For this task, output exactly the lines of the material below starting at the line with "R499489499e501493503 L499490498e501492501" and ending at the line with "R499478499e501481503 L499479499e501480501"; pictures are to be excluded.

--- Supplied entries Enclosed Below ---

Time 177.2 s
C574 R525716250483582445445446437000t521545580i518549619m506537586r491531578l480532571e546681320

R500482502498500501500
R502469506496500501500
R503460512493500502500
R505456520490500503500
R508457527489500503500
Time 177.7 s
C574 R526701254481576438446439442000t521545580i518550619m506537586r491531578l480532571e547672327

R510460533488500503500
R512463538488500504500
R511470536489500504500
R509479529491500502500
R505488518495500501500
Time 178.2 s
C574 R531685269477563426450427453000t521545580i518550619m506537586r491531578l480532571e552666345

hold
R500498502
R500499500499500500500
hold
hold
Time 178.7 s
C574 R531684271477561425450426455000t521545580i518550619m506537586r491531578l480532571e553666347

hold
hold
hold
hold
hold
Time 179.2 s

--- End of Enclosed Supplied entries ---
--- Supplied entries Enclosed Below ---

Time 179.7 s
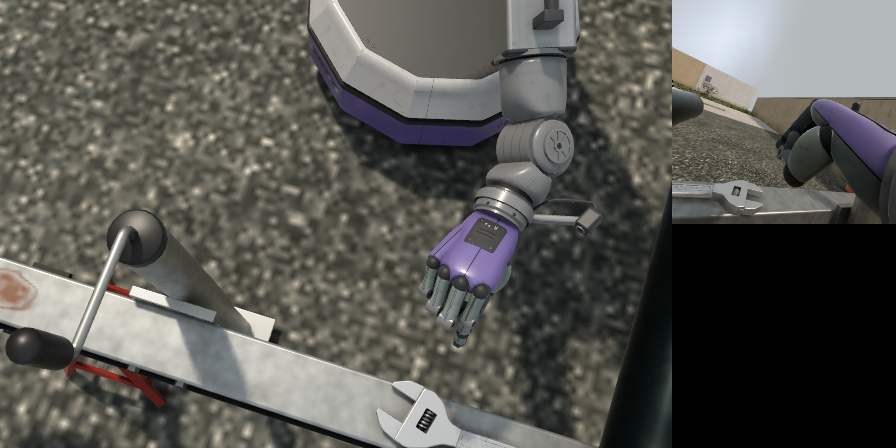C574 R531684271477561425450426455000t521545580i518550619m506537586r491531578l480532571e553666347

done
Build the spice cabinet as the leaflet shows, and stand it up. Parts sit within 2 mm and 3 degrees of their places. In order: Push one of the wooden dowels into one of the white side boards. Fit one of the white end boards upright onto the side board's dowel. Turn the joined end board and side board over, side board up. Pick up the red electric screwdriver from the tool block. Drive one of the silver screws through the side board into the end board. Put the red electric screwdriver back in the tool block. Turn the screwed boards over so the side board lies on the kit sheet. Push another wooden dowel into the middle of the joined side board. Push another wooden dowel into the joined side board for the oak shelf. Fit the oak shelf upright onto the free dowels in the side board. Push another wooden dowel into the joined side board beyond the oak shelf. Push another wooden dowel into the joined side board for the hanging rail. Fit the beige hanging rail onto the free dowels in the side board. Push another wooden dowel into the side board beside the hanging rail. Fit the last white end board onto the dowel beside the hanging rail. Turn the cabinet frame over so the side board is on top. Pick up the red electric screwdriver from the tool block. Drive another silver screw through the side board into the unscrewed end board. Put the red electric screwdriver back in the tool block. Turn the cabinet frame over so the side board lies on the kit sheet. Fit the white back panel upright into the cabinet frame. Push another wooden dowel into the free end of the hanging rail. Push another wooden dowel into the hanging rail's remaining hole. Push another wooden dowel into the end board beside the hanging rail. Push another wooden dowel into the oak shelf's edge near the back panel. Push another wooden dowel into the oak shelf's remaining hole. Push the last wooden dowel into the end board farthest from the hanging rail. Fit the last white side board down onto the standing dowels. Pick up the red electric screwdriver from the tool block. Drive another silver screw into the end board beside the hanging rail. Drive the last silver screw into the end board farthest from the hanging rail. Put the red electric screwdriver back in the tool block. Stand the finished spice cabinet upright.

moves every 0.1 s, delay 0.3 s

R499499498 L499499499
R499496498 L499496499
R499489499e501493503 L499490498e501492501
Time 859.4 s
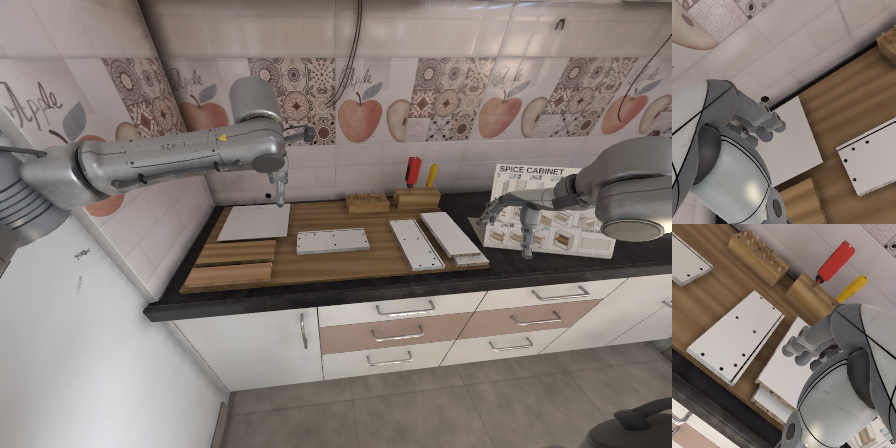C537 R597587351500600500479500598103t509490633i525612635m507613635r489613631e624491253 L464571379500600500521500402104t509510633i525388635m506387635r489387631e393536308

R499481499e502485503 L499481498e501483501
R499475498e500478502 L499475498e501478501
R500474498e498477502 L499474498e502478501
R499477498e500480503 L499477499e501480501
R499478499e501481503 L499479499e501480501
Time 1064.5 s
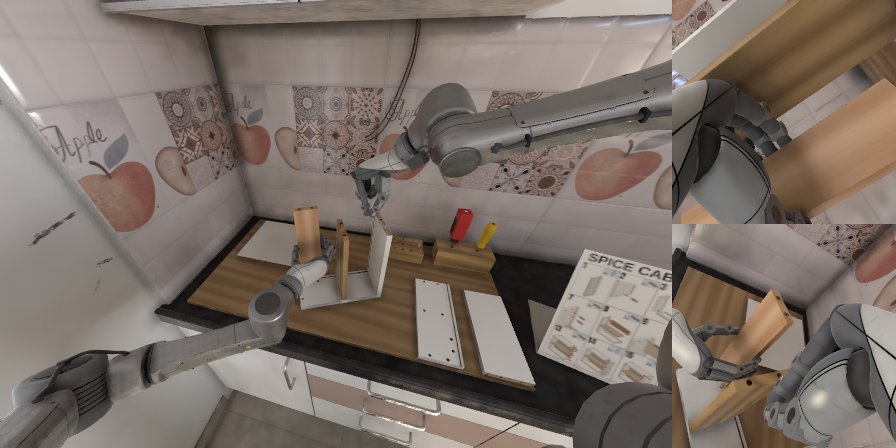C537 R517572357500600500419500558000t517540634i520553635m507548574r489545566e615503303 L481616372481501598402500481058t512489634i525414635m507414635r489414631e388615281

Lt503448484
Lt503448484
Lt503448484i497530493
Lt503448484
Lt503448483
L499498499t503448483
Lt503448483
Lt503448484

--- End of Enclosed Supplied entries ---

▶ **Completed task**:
R499489499e501493503 L499490498e501492501
Time 859.4 s
C537 R597587351500600500479500598103t509490633i525612635m507613635r489613631e624491253 L464571379500600500521500402104t509510633i525388635m506387635r489387631e393536308

R499481499e502485503 L499481498e501483501
R499475498e500478502 L499475498e501478501
R500474498e498477502 L499474498e502478501
R499477498e500480503 L499477499e501480501
R499478499e501481503 L499479499e501480501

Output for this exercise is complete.